Sometimes it’s not the variables that alter on you, however.

Sometimes it’s the constants.

Of course I downloaded my raw genetic data and took it to my old friend Michael Roberts. If academics weren’t constantly taking advantage of one another’s skill sets, we’d have no topics of conversation at all other than who was cheating on their spouse and who wasn’t going to get tenure.

Anyway, Roberts and I went back to undergrad, when we’d been lab partners in an organic chemistry class that wasn’t in either of our fields but was required for both of our majors. We’d somehow gotten through the class, despite the lack of any apparent common language between either of us and the instructor.

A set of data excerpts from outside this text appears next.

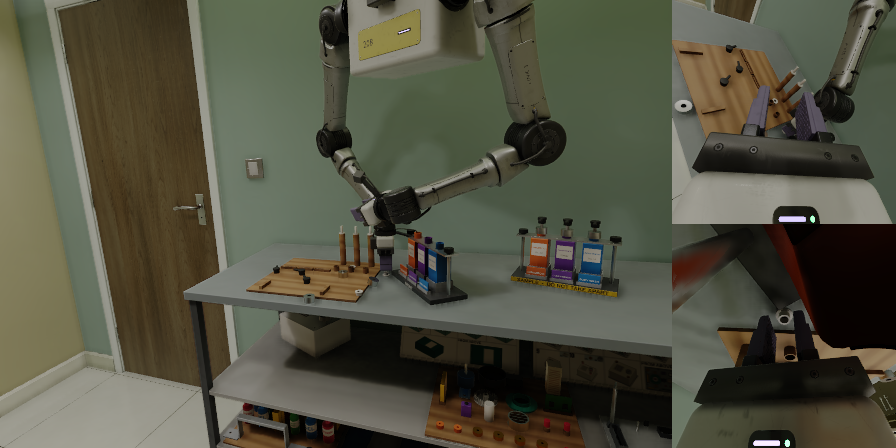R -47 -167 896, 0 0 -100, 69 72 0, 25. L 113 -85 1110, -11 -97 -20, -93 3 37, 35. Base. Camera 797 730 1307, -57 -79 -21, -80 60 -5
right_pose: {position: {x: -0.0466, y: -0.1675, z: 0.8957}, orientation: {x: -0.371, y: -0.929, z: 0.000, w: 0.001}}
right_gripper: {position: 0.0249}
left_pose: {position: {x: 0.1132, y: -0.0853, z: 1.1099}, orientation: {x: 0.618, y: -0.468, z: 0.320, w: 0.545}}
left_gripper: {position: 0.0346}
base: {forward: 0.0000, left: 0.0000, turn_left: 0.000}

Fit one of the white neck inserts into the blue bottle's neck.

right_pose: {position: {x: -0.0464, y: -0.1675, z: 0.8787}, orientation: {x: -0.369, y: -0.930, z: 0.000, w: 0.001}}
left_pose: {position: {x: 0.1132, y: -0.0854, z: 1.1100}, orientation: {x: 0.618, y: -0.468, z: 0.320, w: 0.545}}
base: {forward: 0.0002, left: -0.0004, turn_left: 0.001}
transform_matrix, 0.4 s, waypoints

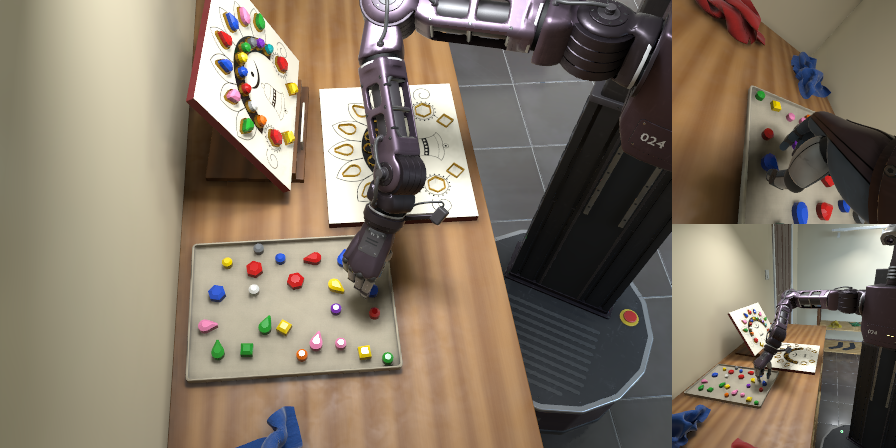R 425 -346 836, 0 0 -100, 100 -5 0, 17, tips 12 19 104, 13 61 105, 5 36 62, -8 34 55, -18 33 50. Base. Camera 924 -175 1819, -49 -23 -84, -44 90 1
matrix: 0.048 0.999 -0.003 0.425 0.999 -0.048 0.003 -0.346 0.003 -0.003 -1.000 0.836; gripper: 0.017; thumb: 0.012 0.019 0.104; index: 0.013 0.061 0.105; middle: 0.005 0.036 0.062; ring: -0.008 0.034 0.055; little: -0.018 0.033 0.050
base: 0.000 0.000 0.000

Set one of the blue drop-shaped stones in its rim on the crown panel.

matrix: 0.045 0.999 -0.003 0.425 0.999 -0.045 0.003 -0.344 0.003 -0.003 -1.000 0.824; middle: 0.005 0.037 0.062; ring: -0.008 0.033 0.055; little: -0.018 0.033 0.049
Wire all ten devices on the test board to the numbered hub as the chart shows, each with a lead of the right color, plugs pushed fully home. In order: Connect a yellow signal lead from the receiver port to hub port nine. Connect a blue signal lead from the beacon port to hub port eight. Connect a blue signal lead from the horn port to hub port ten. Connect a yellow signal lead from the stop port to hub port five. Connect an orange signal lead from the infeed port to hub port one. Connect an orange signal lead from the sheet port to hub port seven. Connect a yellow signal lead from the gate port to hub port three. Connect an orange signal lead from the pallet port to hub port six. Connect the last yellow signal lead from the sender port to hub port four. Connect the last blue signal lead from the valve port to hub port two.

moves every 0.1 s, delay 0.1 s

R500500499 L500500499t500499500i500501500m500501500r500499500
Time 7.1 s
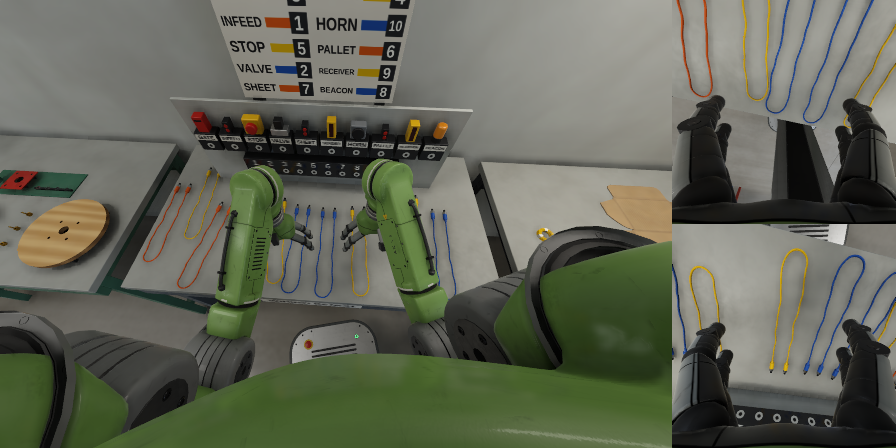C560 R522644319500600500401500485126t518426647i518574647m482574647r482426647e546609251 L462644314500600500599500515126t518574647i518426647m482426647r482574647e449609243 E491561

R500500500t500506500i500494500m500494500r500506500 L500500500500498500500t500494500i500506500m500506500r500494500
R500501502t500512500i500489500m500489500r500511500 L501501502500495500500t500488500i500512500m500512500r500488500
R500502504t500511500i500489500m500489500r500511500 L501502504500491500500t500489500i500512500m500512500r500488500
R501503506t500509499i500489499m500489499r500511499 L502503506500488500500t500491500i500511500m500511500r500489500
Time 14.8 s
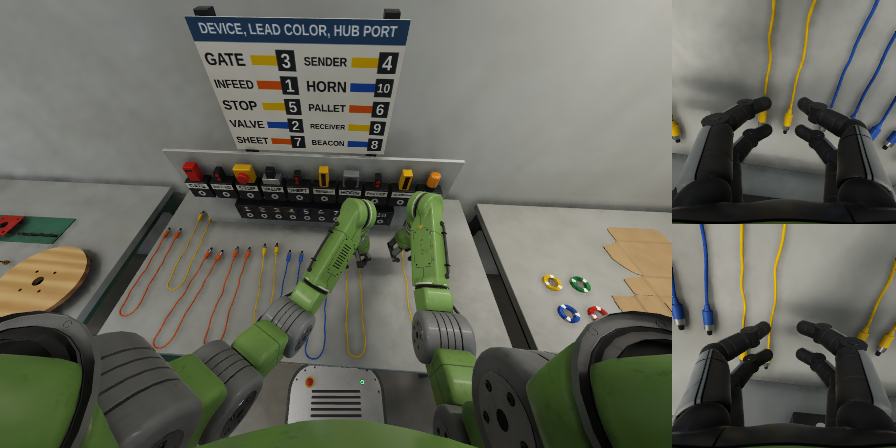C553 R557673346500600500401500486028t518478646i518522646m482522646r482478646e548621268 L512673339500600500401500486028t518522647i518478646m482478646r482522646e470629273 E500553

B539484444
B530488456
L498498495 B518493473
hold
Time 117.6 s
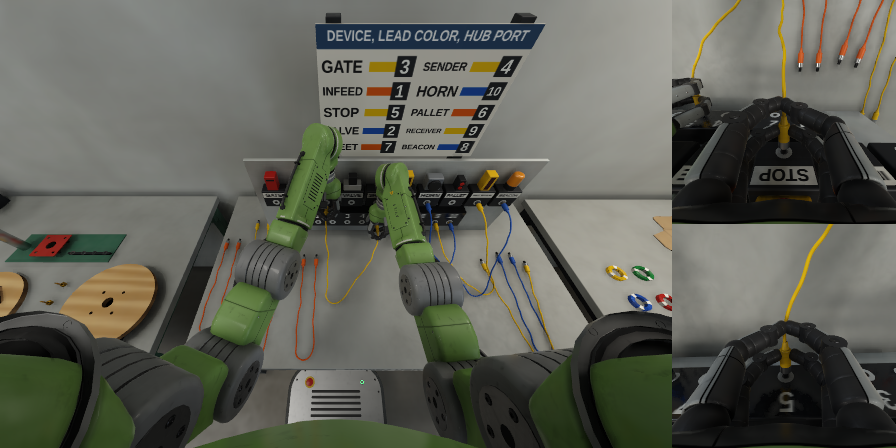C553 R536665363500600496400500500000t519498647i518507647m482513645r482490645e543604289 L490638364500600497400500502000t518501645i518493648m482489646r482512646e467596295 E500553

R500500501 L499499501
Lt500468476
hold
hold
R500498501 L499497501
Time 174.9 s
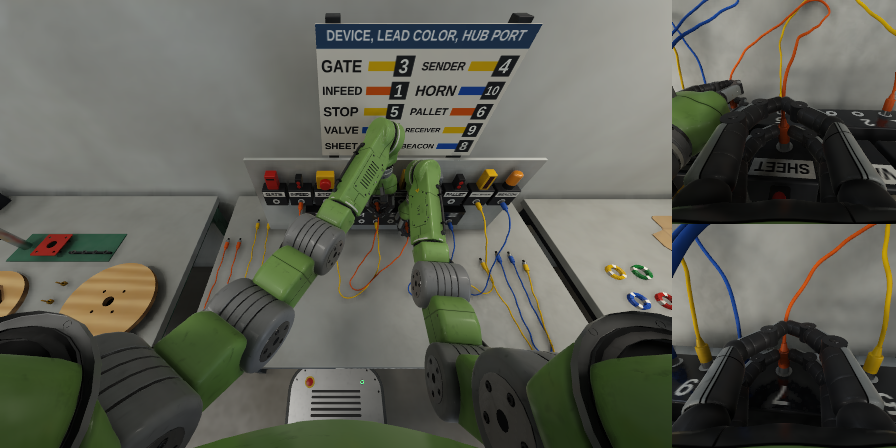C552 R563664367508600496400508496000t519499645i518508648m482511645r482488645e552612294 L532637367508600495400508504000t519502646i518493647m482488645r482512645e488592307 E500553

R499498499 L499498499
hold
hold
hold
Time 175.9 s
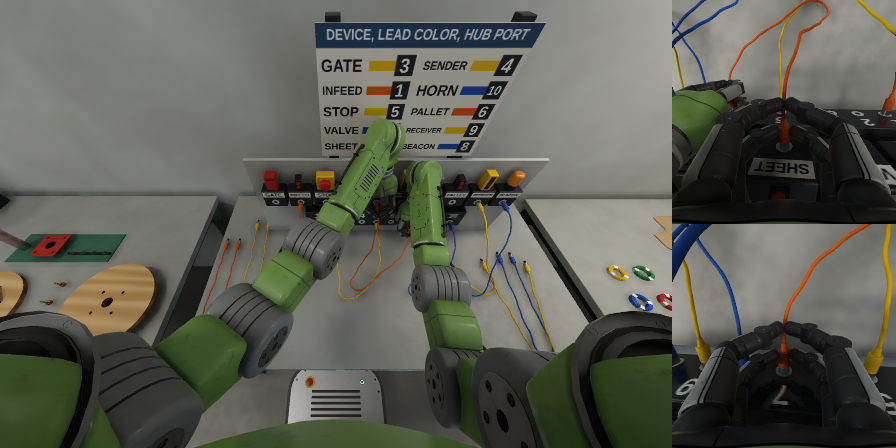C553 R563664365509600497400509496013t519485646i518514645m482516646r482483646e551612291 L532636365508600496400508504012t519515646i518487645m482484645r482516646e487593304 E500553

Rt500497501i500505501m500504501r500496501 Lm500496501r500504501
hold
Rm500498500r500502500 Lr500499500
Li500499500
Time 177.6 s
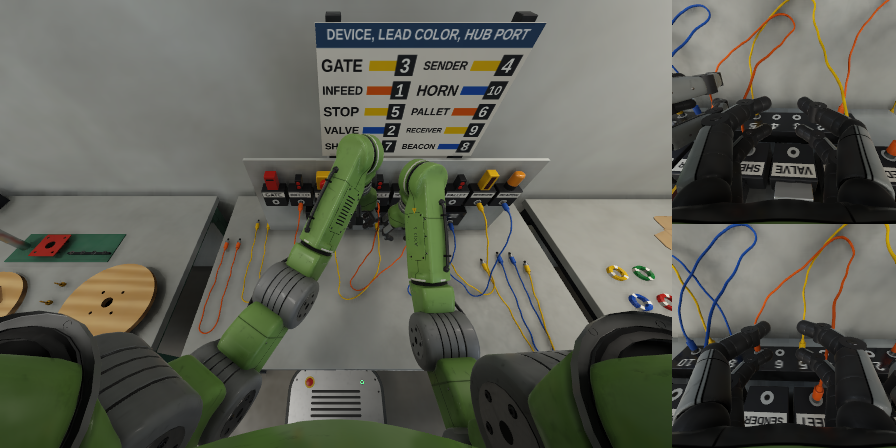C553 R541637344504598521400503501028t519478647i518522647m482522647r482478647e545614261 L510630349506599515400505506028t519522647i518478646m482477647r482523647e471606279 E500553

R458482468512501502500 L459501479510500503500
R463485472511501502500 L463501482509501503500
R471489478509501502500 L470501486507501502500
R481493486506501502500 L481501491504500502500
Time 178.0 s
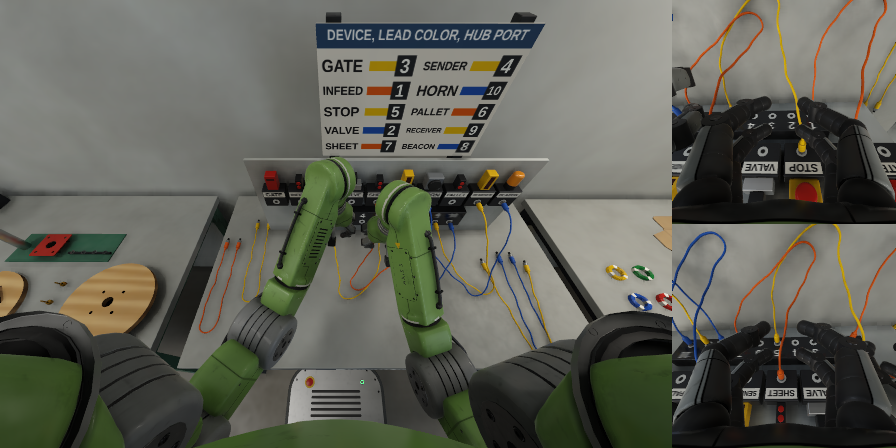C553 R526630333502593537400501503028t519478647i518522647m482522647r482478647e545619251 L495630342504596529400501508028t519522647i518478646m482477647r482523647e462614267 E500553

Years later, we’d wound up at the same institution, in different departments in the same college, and I still liked and trusted him.

What I wasn’t expecting was for Roberts to call me up at one a.m., voice shaking as he accused me of having a little joke at his expense. “Come on, Greer,” he said. “Tell me who you got to put this data set together, so I can mail them a dead badger.”

I looked at my phone. Without my glasses, it was just a bright blur in the dark of my bedroom. I put it back to my ear. “That’s right off the Real 46 website. If you want, I’ll give you my login and you can download a copy for yourself.”

He scoffed. “Well, I knew these companies played a little fast and loose, but this result is a mess and a half. Ten percent of the DNA doesn’t even match up to the human genome. Did you chew up a tadpole or something before you took the swab?”

“Ew,” I answered. “Hey, are you busy tommor— I mean, tonight? I’ll buy you dinner and you can tell me all about it.”